Sr. Director, Platform Engineering & SRE

Ministry Brands•Alpharetta, GA

About The Position

As Sr. Director, Platform Engineering & SRE, you will build and lead the function responsible for the reliability, performance, and operational excellence of the Ministry Brands platform. You will own site reliability engineering, observability, production operations, and cloud engineering across our multi-cloud SaaS portfolio — establishing the practices, tooling, and standards that keep our products available and performant for the organizations we serve. This is a hands-on leadership role at the center of our most important technical priority: platform stability. You will define and drive measurable improvements in availability and incident response, stand up a modern SRE discipline, and partner closely with R&D, Product, and Security leaders to embed reliability into how we build and operate software.

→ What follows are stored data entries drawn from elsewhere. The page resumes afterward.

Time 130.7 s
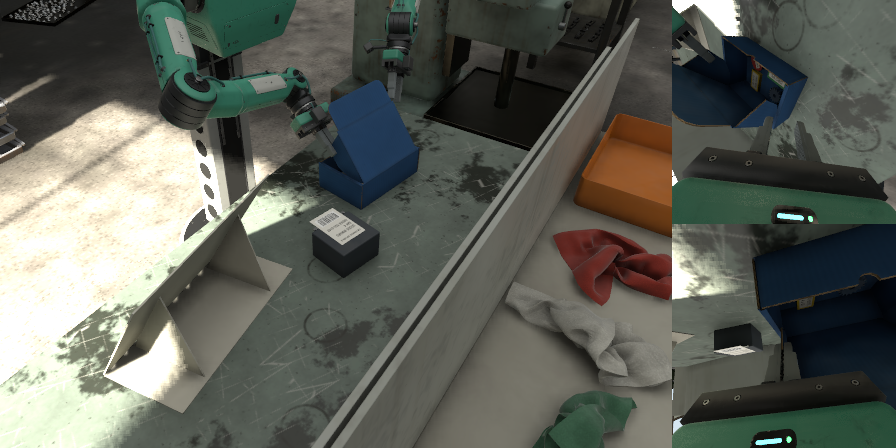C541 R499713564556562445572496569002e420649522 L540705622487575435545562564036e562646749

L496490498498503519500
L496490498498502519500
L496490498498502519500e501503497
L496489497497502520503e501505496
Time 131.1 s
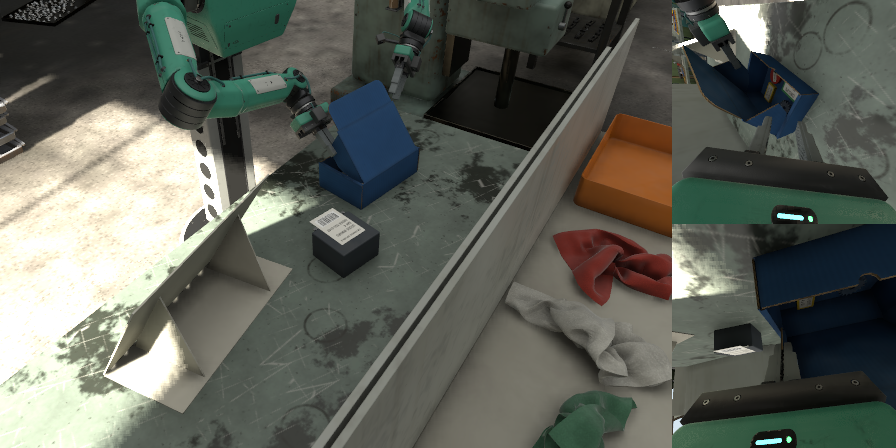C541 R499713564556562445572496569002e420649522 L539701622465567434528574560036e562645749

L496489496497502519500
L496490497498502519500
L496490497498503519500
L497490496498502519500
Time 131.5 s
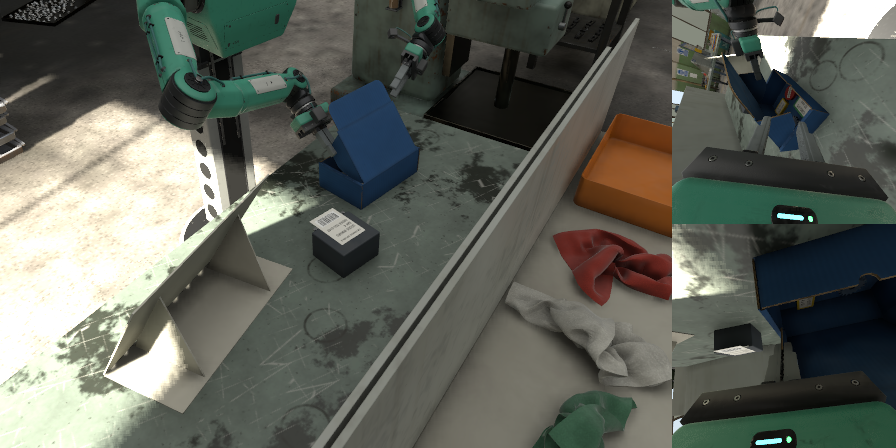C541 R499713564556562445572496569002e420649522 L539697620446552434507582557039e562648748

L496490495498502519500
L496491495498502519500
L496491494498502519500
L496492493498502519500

You will be accountable to executive leadership for platform availability and performance.

Requirements

Bachelor’s degree in Computer Science, Engineering, or a related field, or equivalent experience
10+ years of overall experience in software, infrastructure, or platform engineering
6+ years in engineering leadership or management roles
Demonstrated track record building or scaling a Site Reliability Engineering or Platform Engineering function and improving availability/reliability outcomes
Deep, hands-on cloud experience at SaaS scale (Azure and/or AWS), including infrastructure-as-code and CI/CD
Strong background across: Site Reliability Engineering, Observability & Monitoring, Cloud & Infrastructure Engineering, Incident & Performance Management, Capacity Planning, and Production Operations

Nice To Haves

Experience operating multi-cloud and multi-tenant SaaS environments
Hands-on implementation of SLO/error-budget frameworks and modern observability tooling (e.g., Datadog, Grafana, Prometheus, OpenTelemetry)
Experience standing up reliability in a distributed or embedded (product-team) model
Exposure to SOC 2 and PCI DSS 4.0.1 control evidence at the infrastructure layer
Background in a private-equity-backed or high-growth SaaS environment
Demonstrated business acumen and sound decision-making in complex, multi-product environments

Responsibilities

Establish and own service-level objectives (SLOs), service-level indicators (SLIs), and error-budget policy across the product platform
Lead incident command, on-call rotation, escalation, and a blameless postmortem culture; drive measurable reduction in MTTR and change-failure rate
Set reliability standards and partner with embedded reliability engineers in R&D product teams to apply them at the point of system design
Drive availability toward enterprise targets and own the reliability roadmap and its reporting to executive stakeholders
Build and operate the observability platform — metrics, logs, traces, and alerting — and define the golden signals and dashboards used across products
Lead capacity planning, performance engineering, and operational-readiness reviews for new and existing services
Own production operations practices, runbooks, and escalation workflows that improve transparency, stability, and stakeholder communication
Deliver metrics-based reporting on platform availability and performance
Lead cloud engineering across our multi-cloud footprint (Azure, AWS, GCP), balancing reliability, performance, security posture, and cost
Own infrastructure-as-code, CI/CD platform standards, and the internal developer platform that product teams build on
Drive consolidation and standardization of fragmented infrastructure and pipeline tooling
Partner with Security to implement and evidence platform-layer controls in support of SOC 2 and PCI DSS objectives
Define team culture and objectives aligned to Enterprise IT & Security strategic goals; build, coach, and develop the Platform Engineering & SRE team
Build and maintain strong partnerships with R&D, Product, Security, and IT leaders
Develop and manage the platform engineering budget, balancing run-the-business needs with strategic investment, and author clear business cases for technology investments
Manage key cloud and tooling vendor relationships in partnership with IT and Procurement
Present updates, metrics, and recommendations to both technical and business stakeholders

Benefits

Robust healthcare options – Options include a plan that is 100% covered by Ministry Brands for employee only coverage as well as a generous HSA contribution by the company.
Flexible paid time off
Flexible work schedules
PTO for vacation
Up to 80 hours of paid sick/safe leave
11.5 days of fully paid holidays
Paid parental leave
Mental health support through an Employee Assistance Program
Professional development reimbursement
Employee Recognition & Rewards through Nectar